One of Australia’s biggest egg-farming families is swapping poultry for property starting with plans for an employment hub and more than 2300 homes north of Brisbane.
The Pace family has filed plans for a precinct of towers up to 30 storeys on a 10.4ha site at 1785-1813 Anzac Avenue, Mango Hill.
The site is across the road from Westfield North Lakes, about 30km from the CBD by road.
The family sold its Pace Farming business in 2023 to “focus on acquisition and development of quality properties and projects” in growth areas, according to the PSA Consulting report accompanying the application now before the City of Moreton Bay.
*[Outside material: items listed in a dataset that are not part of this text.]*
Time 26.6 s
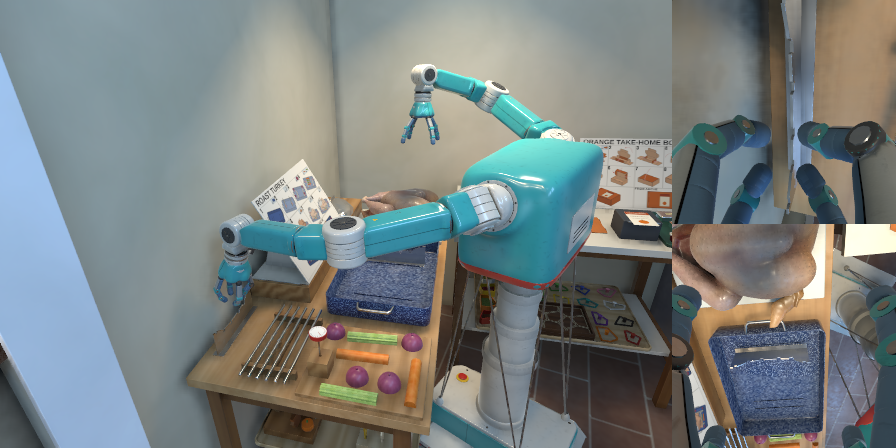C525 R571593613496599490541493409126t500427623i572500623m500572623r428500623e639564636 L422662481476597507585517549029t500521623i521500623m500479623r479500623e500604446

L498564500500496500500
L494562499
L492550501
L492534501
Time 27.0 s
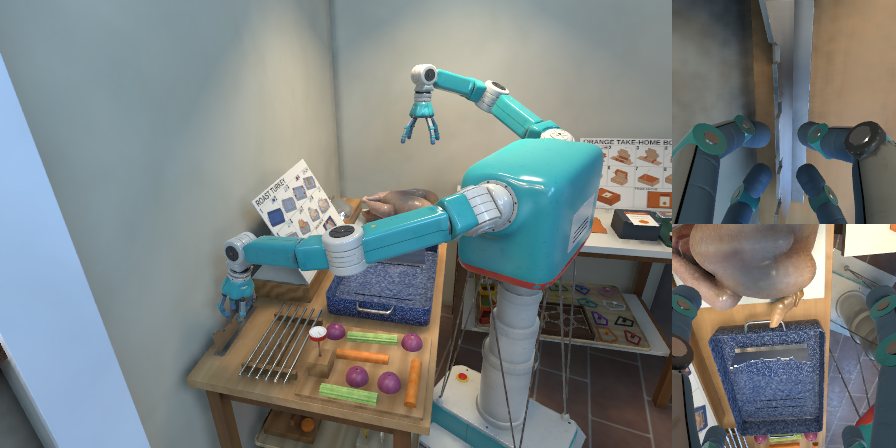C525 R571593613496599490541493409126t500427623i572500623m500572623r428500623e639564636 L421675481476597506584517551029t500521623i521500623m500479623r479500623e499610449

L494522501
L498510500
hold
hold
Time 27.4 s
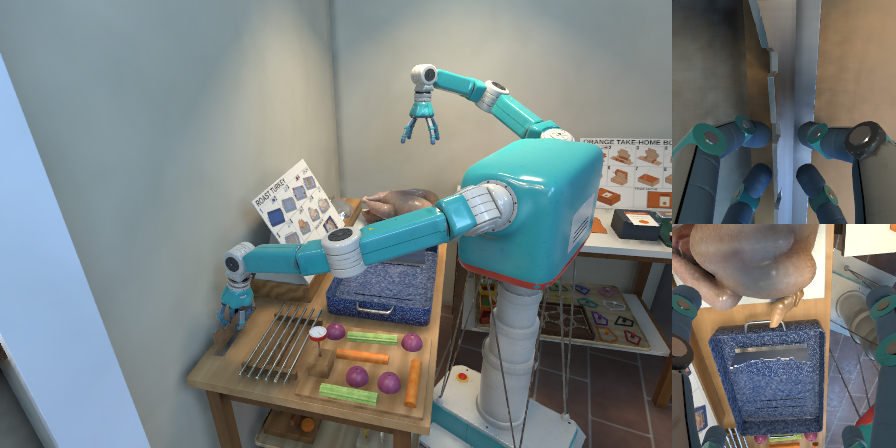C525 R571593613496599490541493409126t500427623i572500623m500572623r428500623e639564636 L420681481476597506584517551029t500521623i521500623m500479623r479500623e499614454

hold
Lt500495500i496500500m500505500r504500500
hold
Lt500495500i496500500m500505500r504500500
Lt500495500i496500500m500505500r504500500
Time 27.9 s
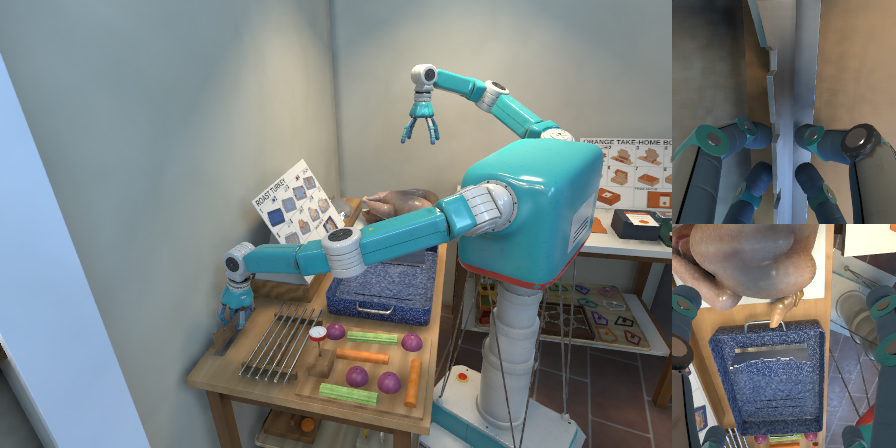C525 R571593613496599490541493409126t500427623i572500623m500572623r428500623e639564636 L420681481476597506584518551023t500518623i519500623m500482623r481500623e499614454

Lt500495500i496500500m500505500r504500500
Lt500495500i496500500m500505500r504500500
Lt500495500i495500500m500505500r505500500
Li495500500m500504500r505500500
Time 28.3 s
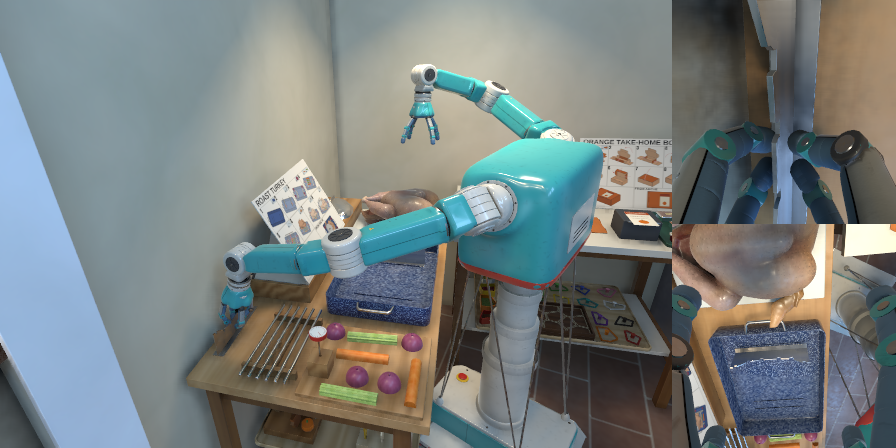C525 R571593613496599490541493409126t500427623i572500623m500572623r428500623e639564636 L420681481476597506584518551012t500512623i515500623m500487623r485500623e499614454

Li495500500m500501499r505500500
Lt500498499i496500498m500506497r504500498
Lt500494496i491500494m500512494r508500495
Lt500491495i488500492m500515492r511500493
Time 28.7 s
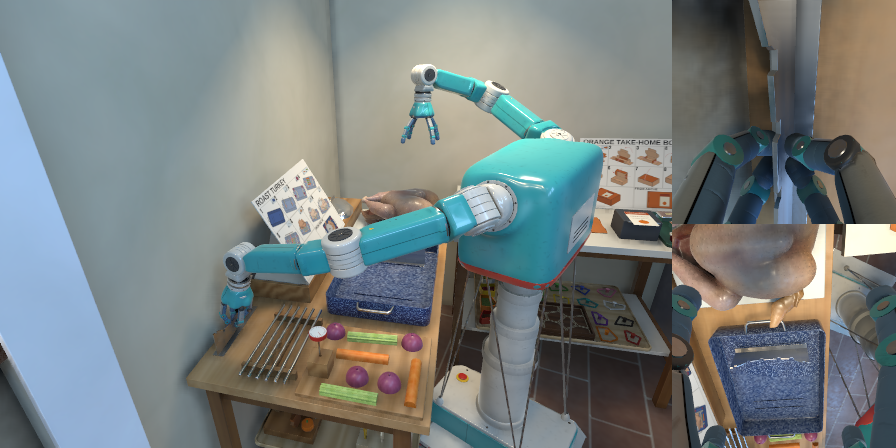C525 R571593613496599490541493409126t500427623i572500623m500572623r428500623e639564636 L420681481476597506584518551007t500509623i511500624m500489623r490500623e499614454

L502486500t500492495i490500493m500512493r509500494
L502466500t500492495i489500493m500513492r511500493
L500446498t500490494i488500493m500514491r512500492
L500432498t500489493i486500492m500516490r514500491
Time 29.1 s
These plans designed by Archipelago included 23 medium to highrise towers in the mixed-use development centred around a lineal piazza that would create a new employment campus in the region, the application said.
A scheme of 715 apartments across 13 towers and a shoptop office tower was approved for the site in 2018, however this did not “capitalise on the connectivity”.
The site could facilitate higher-density living and “accordingly, the applicant’s vision for the site has evolved”.
The towers of 8 to 30 storeys would comprise 2329 apartments while 118,023sq m of commercial space would be across buildings of 8 to 10 storeys.
The ground floor level of each building would cumulatively add 6600sq m for food, drink and retail spaces across the Mango Hill Urban Village project.
There is 12,313sq m of landscaping planned for around the development, including an open-space precinct with stormwater drainage and pathways to a nearby train station.
Sydney-based Pace Farm is the second largest egg farming supplier in Australia. It was sold to Roc Partners for about $350 million.
The property at Mango Hill was a pine plantation cleared in the 1990s and is part of a larger development-control plan in the City of Moreton Bay.
The plans for the 1023ha adopted in 2011 include 25,000 homes and a major shopping centre near the Mango Hill Railway Station, which was opened in 2016.